The film tells the story of two brothers whose relationship becomes strained when the younger one receives news of an unexpected inheritance — and both brothers become attracted to the same young woman who arrives on their island.

Maupassant’s novel was widely credited for helping to change the course of narrative fiction through its detailed psychological characterizations. Tolstoy and Nabokov both cited the novel as an influence.

Henry James wrote, “Monsieur de Maupassant has never before been so clever” and he called “Pierre et Jean” a “masterly little novel” for its potent themes of family, status, self-discovery and the lengths to which someone will go to reveal or suppress the truth. A trailer can be seen at bit.ly/peterandjohntrailer.

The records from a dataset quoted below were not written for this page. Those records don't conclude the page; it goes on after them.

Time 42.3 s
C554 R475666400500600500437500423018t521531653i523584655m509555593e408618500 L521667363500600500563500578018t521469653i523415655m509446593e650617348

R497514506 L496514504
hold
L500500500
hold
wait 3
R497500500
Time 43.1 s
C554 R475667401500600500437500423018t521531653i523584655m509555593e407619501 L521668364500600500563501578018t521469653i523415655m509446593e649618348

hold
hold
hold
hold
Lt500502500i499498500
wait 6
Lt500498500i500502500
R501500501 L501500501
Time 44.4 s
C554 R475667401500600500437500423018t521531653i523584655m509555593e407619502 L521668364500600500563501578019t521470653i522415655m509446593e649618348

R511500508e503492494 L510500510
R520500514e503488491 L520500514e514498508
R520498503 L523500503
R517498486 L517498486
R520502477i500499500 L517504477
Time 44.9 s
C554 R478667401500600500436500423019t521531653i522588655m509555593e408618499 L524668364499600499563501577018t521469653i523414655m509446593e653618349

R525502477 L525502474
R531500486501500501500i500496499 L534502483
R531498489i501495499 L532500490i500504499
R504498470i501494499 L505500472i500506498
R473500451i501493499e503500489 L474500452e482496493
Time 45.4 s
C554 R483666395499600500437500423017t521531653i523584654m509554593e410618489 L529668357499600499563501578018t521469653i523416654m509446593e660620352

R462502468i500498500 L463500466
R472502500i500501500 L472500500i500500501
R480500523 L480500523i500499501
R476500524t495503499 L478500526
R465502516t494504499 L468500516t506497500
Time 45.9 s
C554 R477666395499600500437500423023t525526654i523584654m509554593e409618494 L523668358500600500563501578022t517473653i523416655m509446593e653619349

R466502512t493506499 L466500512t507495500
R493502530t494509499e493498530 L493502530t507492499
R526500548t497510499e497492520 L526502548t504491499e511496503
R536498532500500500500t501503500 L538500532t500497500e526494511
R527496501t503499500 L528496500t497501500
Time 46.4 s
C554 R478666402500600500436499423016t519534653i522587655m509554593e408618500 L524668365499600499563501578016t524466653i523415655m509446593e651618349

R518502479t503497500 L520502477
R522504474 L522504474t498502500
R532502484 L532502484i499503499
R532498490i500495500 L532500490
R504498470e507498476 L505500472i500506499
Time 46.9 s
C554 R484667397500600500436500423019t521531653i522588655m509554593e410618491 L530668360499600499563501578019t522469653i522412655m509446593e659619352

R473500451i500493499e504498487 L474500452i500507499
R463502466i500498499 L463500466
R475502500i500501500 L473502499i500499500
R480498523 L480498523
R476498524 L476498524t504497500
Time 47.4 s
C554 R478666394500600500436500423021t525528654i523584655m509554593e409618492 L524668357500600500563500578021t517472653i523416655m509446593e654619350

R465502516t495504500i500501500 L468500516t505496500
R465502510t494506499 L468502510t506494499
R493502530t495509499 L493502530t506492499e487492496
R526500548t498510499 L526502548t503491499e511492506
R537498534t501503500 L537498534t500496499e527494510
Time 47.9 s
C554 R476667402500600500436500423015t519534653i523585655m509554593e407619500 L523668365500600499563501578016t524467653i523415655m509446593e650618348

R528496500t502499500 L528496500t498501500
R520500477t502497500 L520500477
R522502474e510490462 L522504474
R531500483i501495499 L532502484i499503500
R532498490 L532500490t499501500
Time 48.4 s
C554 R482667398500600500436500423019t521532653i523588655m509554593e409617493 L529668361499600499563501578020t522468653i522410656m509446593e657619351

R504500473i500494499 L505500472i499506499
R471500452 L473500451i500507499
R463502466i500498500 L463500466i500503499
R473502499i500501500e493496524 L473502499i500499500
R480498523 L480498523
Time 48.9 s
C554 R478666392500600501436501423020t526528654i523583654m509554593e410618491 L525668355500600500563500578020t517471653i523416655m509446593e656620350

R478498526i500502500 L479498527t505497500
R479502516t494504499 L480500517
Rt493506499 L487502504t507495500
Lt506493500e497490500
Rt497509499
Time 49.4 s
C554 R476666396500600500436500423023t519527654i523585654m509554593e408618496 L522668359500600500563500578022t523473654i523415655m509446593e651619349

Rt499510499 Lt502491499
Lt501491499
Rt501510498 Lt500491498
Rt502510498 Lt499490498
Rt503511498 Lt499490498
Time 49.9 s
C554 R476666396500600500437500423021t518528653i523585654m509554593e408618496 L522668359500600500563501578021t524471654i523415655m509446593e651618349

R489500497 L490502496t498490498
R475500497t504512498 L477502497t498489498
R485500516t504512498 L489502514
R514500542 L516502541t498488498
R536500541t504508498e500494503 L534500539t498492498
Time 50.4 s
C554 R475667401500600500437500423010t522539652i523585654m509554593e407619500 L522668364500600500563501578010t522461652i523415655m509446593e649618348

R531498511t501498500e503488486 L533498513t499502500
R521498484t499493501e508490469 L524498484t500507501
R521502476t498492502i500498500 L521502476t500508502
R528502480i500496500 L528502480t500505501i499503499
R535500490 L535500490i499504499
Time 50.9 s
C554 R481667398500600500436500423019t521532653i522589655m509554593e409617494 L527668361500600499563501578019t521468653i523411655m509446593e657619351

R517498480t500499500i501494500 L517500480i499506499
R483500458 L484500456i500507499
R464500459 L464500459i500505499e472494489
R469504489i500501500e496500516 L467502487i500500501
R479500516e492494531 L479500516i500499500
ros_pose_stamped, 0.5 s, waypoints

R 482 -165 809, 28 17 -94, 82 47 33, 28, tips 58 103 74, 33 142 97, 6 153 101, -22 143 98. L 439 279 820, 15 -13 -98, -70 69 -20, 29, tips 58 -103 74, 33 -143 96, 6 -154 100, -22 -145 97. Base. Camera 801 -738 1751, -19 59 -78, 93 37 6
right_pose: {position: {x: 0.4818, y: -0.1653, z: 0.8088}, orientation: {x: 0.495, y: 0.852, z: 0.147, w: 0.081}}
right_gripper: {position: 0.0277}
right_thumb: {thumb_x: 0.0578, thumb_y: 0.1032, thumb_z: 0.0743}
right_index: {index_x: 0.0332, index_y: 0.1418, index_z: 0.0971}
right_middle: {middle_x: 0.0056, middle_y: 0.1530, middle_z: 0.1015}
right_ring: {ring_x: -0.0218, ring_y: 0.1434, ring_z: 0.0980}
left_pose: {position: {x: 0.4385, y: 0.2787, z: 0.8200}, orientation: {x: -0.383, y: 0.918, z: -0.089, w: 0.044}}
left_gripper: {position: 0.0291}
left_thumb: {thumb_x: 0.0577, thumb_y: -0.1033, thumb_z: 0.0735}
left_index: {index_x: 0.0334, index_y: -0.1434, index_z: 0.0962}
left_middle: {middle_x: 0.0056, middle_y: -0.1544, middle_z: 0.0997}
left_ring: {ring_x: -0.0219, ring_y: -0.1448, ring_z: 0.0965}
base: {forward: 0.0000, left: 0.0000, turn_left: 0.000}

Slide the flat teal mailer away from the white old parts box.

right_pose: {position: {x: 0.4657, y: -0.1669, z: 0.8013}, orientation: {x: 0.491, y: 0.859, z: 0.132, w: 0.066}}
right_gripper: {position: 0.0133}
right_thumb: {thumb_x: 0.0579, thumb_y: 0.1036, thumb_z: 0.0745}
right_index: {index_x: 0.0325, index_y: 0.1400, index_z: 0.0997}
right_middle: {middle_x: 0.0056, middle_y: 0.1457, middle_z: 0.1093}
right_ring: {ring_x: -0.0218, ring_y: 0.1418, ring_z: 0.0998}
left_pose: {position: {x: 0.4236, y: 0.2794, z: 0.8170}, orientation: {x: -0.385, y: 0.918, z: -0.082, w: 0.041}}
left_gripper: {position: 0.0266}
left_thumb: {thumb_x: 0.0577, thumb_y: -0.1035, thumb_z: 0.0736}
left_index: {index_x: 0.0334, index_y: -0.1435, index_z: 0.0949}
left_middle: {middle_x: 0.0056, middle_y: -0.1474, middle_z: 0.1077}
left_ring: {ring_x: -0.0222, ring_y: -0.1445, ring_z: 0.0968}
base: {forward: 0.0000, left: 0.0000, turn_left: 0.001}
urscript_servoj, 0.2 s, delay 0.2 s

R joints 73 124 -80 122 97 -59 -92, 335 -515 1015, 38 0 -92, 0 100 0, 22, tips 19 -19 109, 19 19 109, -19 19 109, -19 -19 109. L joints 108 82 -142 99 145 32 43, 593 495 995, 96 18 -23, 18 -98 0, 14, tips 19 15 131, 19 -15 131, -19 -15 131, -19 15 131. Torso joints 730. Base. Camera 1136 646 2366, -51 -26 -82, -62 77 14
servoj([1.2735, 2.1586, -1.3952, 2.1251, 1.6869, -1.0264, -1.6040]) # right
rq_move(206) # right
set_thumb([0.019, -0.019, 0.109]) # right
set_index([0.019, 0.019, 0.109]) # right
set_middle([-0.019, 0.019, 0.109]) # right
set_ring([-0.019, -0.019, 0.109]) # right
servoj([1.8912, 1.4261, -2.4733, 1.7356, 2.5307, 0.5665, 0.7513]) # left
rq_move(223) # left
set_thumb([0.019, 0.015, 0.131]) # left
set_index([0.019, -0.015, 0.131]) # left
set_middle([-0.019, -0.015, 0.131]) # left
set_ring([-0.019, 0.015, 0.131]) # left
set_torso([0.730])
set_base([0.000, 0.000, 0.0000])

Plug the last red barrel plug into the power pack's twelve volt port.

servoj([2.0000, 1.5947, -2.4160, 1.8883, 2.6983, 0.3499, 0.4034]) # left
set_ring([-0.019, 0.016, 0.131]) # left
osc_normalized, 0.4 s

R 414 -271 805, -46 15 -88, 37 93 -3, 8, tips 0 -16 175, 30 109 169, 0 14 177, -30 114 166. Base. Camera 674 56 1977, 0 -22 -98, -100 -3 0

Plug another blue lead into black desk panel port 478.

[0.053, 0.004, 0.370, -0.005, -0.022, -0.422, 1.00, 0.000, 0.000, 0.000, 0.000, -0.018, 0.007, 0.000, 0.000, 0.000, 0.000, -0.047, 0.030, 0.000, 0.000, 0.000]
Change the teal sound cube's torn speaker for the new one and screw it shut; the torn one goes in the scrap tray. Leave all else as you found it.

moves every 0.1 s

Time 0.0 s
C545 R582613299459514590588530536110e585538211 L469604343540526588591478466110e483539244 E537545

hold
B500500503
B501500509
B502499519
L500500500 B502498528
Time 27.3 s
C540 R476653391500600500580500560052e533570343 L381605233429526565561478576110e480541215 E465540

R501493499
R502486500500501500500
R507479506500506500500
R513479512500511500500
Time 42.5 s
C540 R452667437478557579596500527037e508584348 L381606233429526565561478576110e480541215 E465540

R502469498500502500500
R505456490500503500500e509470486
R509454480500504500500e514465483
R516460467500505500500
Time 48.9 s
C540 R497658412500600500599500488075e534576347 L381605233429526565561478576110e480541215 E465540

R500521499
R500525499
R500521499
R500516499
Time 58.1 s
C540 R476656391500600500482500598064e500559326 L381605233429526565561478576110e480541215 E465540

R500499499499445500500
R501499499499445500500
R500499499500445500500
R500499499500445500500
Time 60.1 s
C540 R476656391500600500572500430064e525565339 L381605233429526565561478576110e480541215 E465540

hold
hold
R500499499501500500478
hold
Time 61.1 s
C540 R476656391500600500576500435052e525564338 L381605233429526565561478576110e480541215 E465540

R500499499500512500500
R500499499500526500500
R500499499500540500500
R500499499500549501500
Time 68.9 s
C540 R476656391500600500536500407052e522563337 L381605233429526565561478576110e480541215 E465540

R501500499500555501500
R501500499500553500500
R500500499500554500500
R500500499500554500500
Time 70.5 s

“Peter and John” stars 2014 Golden Globe winner Jacqueline Bisset (“Bullitt,” Truffaut’s “Day for Night”); Christian Coulson (“The Hours,” “Harry Potter: Chamber of Secrets”); Shane Patrick Kearns (“Blue Collar Boys”); Diane Guerrero (“Orange Is the New Black,” “Jane the Virgin”); and Gordon Clapp (“Matewan,” “Eight Men Out,” “Glengarry Glen Ross”).

“Peter and John” was shot on Nantucket and it was produced through the Movies From Marlboro program, a biennial film intensive semester jointly produced by Marlboro College and Kingdom County Productions.

For this production, 22 filmmaking professionals mentored and collaborated with 32 students from 12 colleges (Wellesley, Mount Holyoke, Boston College, University of Vermont, Lyndon State College, Dartmouth, Smith, Sarah Lawrence, Emerson, Antioch, London School of the Arts, and Marlboro). A 2016 Movies from Marlboro production, “Wetware,” has recently concluded principal photography (info at Movies.Marlboro.edu).

Craven’s seven feature films have played in 58 countries and at 73 festivals, including Sundance, with special screenings at the Smithsonian, Lincoln Center, Le Cinémathèque Française and the Constitutional Court of Johannesburg, among others.